Existe uma teoria cívica do ensino médio de que a maneira como o governo americano está estruturado é a competição entre os ramos. Você ainda verá hoje livros didáticos de educação cívica. E isso simplesmente não é verdade. A maneira como nosso governo hoje está estruturado é a competição entre as partes – duas partes. E eles competem entre ramos e se alistam nos outros ramos para ajudar. Portanto, Donald Trump está sendo impugnado pelos democratas, funcionalmente. E ele recrutou republicanos do Congresso para ajudar. E Mitch McConnell tem sido muito claro que ele fará tudo o que puder para ajudar Donald Trump. O sistema não foi desenvolvido para funcionar nessas condições. Mas é assim que funciona.
No início de cada argumento político que eu já discuti, vou me sentar nessas salas com pessoas à esquerda e pessoas à direita e pessoas ao meio e pessoas à extrema esquerda e libertários, e há muitos acordos, maneiras de melhorar quase de tudo um pouco para a maioria das pessoas. E então, ao final de um processo altamente público, é apenas uma votação na linha do partido. É incrivelmente polarizador. A polarização deixa você com medo do que a outra parte fará. E toda essa zona de compromisso se foi. Somos como Lucy no futebol, onde toda vez que reiniciarmos, achamos que será diferente. Você sabe, Barack Obama, com seu enorme exército de base, e as conseqüências de uma crise financeira e seu conjunto de talentos políticos uma vez em uma geração. Bem, certamente, ele pode reunir o país. Ok, talvez não. Bem, Donald Trump, essa força disruptiva. Uma bola de demolição para o sistema. Um republicano populista que inaugurará esta nova era. Certamente, ele vai mudar isso. E então, não, ele se torna o presidente mais polarizador de todos os tempos. E agora Joe Biden vai curar nossas almas ou Bernie Sanders vai desencadear uma revolução política? Nomeie sua teoria.
Em algum momento, precisamos de uma resposta para o motivo pelo qual parecemos terminar no mesmo lugar. Começa a ficar claro que, se você jogar mais pessoas no mesmo sistema, elas terão mais ou menos o mesmo resultado. E assim, o longo projeto geracional está de alguma forma mudando o sistema.

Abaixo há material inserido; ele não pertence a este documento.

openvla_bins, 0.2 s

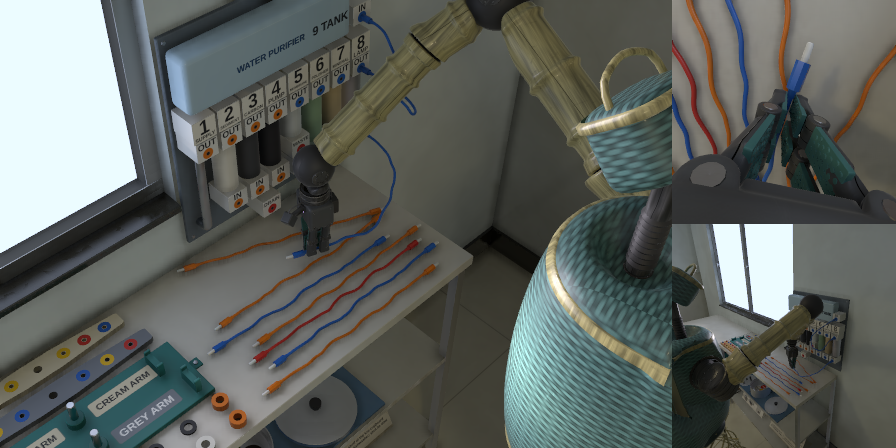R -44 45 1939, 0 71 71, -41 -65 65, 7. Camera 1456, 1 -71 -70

Em um nível pessoal, por que você decidiu escrever um livro sobre a polarização?

O que eu estava tentando fazer por mim mesmo, como repórter e alguém que tenta entender essas coisas, foi reconstruir um modelo de política quase do zero. Um modelo robusto o suficiente para explicar as presidências de Obama e Trump – como elas estão conectadas umas às outras e como são sintomas e estão sujeitas a essas forças mais amplas que também estão afetando a mídia, afetando a forma como executamos campanhas, afetando até mesmo como falamos com e tratar e amar um ao outro.

E assim, o ímpeto foi: eu não entendo isso. Não entendo por que isso está funcionando dessa maneira. E para mim, o grande presente do jornalismo é poder dizer: “Ok, vou tentar descobrir”.

Esta entrevista foi editada e condensada. O último livro de KK Ottesen é “Ativista: Retratos de Coragem “.